Theatre review: A Lie of the Mind

I'm still a long way from being a fan of Sam Shepard's work but I've been getting on a lot better with the plays that have been revived this year. They're still quintessentially American, and a focus on what it means to be an American man is at the heart of them, but like in Buried Child there's a wider scope of interest and an unsettling edge of the surreal to A Lie of the Mind. Initially appearing to be about domestic violence, it becomes a spiral of insanity as the violent, unpredictable drunk Jake (Gethin Anthony) arrives at his brother's house claiming that he's beaten his wife to death. In fact Beth (Alexandra Dowling) is still alive, but the attack has left her with brain damage. Jake, too, seems to be out of his mind, the extremity of his violence leading to a nervous breakdown. Both of them get taken back to their parents' homes to recover, but neither house is really a good place for anyone's mental health.

Beth's brother Mike (Robert Lonsdale) takes her back to a remote, snowed-in Montana farm, where their mother Meg (Nancy Crane) is in the early stages of dementia, while their father Baylor is a kind of wild man of the woods, which is why he's played by John Stahl.

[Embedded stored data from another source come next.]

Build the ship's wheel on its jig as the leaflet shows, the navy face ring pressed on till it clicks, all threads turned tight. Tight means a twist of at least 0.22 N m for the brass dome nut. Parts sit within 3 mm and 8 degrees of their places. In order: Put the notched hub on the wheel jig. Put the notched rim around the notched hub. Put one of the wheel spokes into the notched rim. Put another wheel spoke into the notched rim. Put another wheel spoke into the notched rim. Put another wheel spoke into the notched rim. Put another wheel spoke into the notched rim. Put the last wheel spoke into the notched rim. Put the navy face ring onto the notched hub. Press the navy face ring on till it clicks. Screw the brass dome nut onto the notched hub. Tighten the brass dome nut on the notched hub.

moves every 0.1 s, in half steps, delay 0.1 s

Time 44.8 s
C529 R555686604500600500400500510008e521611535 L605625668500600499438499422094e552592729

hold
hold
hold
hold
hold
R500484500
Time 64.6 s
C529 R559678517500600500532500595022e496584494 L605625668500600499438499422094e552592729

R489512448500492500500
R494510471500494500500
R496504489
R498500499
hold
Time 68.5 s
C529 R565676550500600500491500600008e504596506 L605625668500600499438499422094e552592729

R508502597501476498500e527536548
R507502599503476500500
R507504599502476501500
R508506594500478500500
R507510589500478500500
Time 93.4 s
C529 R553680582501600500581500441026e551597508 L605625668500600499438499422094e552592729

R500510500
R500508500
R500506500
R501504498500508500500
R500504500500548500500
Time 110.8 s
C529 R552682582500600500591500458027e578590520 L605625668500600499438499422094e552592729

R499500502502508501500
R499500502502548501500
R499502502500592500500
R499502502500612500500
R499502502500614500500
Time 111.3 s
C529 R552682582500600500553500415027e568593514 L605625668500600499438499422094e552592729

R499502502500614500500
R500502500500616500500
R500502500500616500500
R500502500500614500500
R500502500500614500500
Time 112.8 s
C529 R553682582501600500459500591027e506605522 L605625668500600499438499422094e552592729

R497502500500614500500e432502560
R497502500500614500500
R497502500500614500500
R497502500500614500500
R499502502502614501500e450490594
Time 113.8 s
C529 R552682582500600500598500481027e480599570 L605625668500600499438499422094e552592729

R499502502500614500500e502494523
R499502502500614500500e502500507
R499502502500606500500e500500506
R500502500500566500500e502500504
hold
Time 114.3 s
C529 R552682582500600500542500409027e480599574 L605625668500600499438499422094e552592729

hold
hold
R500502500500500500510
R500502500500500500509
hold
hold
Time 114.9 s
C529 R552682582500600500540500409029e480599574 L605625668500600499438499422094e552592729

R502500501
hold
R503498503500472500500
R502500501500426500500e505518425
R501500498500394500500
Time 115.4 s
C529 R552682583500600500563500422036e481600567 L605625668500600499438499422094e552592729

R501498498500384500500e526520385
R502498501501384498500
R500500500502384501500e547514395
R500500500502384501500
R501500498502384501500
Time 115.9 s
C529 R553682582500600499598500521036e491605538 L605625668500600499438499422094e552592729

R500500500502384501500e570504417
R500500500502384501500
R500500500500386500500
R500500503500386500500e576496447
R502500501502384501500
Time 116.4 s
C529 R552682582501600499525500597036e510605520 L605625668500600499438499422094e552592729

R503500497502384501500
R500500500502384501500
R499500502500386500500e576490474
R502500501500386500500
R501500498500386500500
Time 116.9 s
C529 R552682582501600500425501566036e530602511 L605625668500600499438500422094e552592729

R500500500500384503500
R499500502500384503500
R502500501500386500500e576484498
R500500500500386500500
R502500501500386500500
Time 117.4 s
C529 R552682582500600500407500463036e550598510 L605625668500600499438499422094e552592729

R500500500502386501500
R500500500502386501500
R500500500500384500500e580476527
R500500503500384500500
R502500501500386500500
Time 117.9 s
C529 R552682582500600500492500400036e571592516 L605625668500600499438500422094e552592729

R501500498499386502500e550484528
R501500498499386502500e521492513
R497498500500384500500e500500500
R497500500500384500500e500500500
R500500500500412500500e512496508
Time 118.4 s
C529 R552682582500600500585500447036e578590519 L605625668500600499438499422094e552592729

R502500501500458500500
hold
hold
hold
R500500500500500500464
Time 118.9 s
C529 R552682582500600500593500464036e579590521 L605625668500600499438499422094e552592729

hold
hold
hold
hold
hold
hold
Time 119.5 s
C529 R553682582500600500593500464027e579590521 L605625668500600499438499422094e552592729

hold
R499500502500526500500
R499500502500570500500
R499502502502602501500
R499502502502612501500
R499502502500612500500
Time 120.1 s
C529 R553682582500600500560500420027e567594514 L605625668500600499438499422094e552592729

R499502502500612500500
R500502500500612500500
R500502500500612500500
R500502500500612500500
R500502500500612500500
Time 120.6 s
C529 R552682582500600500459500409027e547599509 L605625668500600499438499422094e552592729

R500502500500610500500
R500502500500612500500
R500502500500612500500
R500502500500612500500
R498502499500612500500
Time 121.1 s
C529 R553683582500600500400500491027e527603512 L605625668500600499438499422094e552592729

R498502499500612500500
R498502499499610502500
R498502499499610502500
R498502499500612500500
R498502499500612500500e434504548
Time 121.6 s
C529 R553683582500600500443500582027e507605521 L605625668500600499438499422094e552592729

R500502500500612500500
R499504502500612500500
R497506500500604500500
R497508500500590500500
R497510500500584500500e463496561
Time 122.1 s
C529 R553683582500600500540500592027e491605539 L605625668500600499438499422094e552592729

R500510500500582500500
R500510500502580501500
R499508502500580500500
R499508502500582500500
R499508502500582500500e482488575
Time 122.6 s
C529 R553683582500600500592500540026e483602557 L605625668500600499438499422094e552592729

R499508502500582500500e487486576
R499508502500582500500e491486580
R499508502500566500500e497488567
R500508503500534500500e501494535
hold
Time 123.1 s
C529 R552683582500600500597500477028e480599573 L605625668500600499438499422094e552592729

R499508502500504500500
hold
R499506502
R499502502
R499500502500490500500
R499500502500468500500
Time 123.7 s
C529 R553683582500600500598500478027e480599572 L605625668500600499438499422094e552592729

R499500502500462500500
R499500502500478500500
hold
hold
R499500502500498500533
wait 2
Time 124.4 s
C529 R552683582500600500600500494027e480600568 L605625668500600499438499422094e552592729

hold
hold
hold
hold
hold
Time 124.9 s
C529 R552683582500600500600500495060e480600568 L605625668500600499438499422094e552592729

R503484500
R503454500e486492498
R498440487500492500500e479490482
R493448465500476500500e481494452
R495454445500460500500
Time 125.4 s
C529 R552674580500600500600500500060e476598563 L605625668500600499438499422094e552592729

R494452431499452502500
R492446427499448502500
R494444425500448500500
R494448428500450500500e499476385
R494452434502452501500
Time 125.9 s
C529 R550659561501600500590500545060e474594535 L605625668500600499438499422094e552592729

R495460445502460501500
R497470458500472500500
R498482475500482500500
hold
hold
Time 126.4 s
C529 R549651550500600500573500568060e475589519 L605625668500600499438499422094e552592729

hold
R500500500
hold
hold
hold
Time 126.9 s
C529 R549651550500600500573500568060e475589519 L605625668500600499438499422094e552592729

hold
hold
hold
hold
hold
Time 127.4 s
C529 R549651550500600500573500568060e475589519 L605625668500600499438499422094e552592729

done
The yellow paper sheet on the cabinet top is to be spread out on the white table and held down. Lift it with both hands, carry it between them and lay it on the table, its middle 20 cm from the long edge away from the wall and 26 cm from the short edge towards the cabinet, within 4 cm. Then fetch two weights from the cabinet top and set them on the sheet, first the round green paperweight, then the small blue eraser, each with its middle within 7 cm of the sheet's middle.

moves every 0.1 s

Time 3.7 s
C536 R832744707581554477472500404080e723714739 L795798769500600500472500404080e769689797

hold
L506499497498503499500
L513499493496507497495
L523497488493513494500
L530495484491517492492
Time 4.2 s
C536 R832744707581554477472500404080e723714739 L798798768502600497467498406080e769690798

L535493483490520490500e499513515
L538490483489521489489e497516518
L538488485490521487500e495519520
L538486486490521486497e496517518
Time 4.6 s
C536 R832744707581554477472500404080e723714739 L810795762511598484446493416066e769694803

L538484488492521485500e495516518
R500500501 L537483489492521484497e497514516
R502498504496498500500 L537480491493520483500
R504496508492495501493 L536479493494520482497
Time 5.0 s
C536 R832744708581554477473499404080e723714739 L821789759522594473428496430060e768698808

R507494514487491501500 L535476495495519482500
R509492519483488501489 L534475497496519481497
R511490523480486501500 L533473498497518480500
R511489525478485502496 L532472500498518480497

Jake is looked after by his mother Lorraine (Kate Fahy,) whose favourite he unashamedly is, and who'll forgive him any of the numerous crimes he's clearly committed, while his brother Frankie (Michael Fox) goes in search of Beth, to find out if she really is dead. The families have opposite approaches to their children's problems: Beth, the victim, is so badly injured it takes her a while to learn to walk again, and her speech never recovers properly, so she's more or less returned to a child-like state, but her parents and especially Baylor demand she hurry up and learn to look after herself again. Even though his own family successfully keep him away from alcohol, Jake still stomps around like a toddler while Lorraine indulges him, and everyone's reaction suggests he isn't behaving that differently to how he did before his breakdown.


James Hillier's production is dominated by a neon crescent moon - giving it a bit of a feel of John Tiffany's Glass Menagerie - that's perhaps a reference to the lunacy that increasingly grips all the characters. Jake and Beth have obvious mental trauma from the start and all the parents are somewhere between eccentric and unhinged, but the seemingly stable Mike starts to lose it when he returns to the farm and becomes obsessed with hunting stags and/or Jake, and Frankie gets shot in the leg and left to die slowly in a growing delirium on the couch. Even the most level-headed character, Jake's sister Sally (Laura Rogers) calmly stands back and watches her mother burn her house down.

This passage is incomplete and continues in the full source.